Потом все пришло в движение. Кружились вокруг стены, пол, его лицо, плечи, перила лестницы, какие-то отдельные предметы, выхватываемые зрением среди борьбы и странного полета, в котором оказалась ее душа. И пришла темнота. Нет, она не теряла сознания. Сознание было обострено. Они были вдвоем в темноте его комнаты. Той самой комнаты, в которой она провела первые дни своей жизни в этом доме. И она чувствовала его запах, шероховатость его губ, касавшихся ее губ.
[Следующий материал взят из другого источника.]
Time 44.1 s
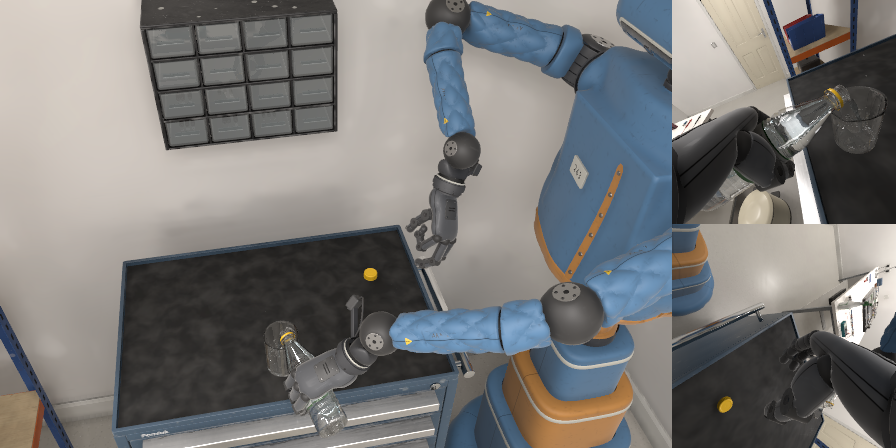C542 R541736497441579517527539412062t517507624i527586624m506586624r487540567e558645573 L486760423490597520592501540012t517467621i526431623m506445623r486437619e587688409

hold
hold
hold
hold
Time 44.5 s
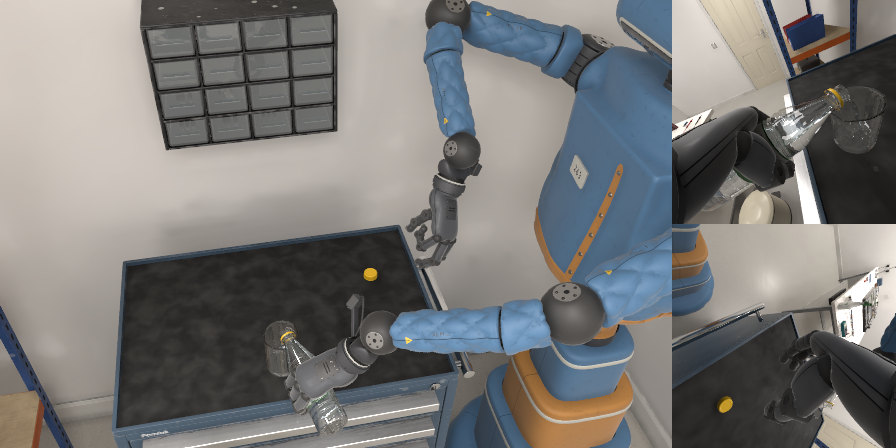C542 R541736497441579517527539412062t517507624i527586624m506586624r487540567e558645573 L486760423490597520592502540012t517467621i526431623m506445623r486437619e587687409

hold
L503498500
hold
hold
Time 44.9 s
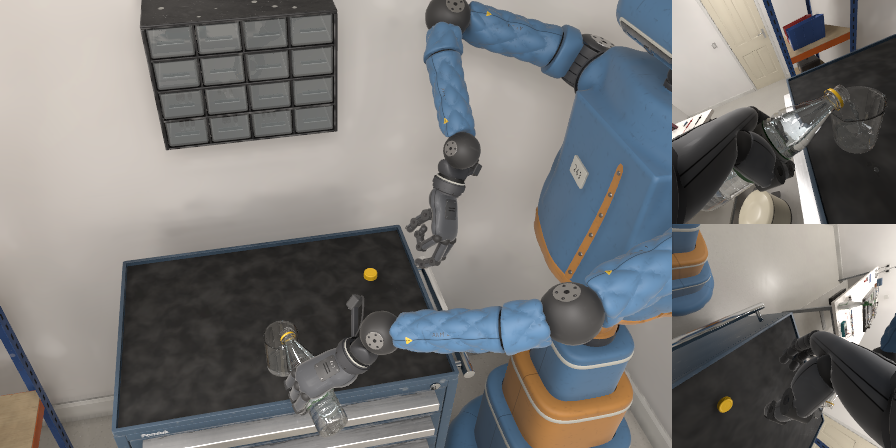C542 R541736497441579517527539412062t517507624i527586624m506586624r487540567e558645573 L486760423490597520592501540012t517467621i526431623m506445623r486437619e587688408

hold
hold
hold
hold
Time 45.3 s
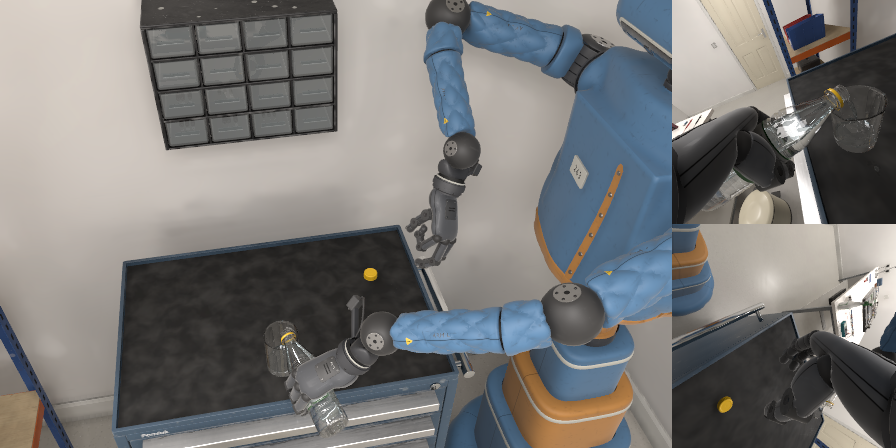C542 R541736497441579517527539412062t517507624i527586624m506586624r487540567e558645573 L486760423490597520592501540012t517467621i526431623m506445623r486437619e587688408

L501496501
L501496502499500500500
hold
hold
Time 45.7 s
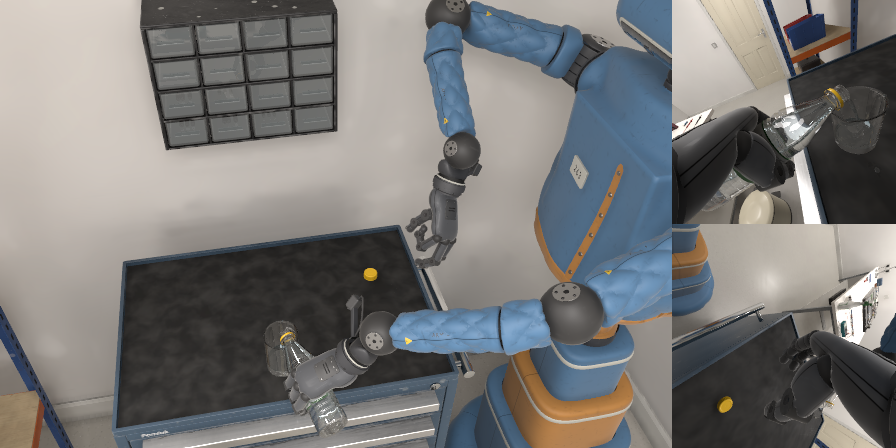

Потом он заставил ее откинуть голову назад и стал целовать ее шею. Его руки были горячими. Они пылали. И ее кожа пылала под ними, пока он цеплялся за ее платье, пытаясь его расстегнуть. 

Она не позволяла. Отталкивала его руки, стягивала ткань на груди, чтобы не чувствовать его губ. 
- Так неправильно, сэр, - твердила она негромко. 
Грег не отвечал. Он злился. Он хотел ее так сильно, что сходил с ума при мысли, что она не дает ему себя. Она снова оказалась подхвачена им, и через мгновение почувствовала, как он опускает ее на собственную кровать. Он навис сверху. И его ладони и пальцы снова заскользили по ее телу. А потом рванули воротник платья, отчего ткань треснула. От этого звука Эйда словно пришла в себя. Теперь она отталкивала его не только руками, но и ногами, и шумно дышала, не прекращая своей борьбы ни на минуту. Когда вдруг поняла, что бороться больше не надо. Он навалился на нее всей тяжестью своего длинного крепкого тела и не двигался. 
Она замерла, прислушиваясь к его хриплому дыханию, и поняв, что он заснул, прикоснулась губами к его лбу и вискам, осторожно перебирая пальцами пряди его волос. Дышать стало трудно, и она медленно, чтобы не разбудить, выбралась из-под него, но осталась лежать рядом до первых рассветных лучей. Те скользнули по стеклу и медленно поползли по полу, приближаясь к кровати. Потом вскарабкались по одеялу и, наконец, оказались на лице и волосах мистера Стоуна. 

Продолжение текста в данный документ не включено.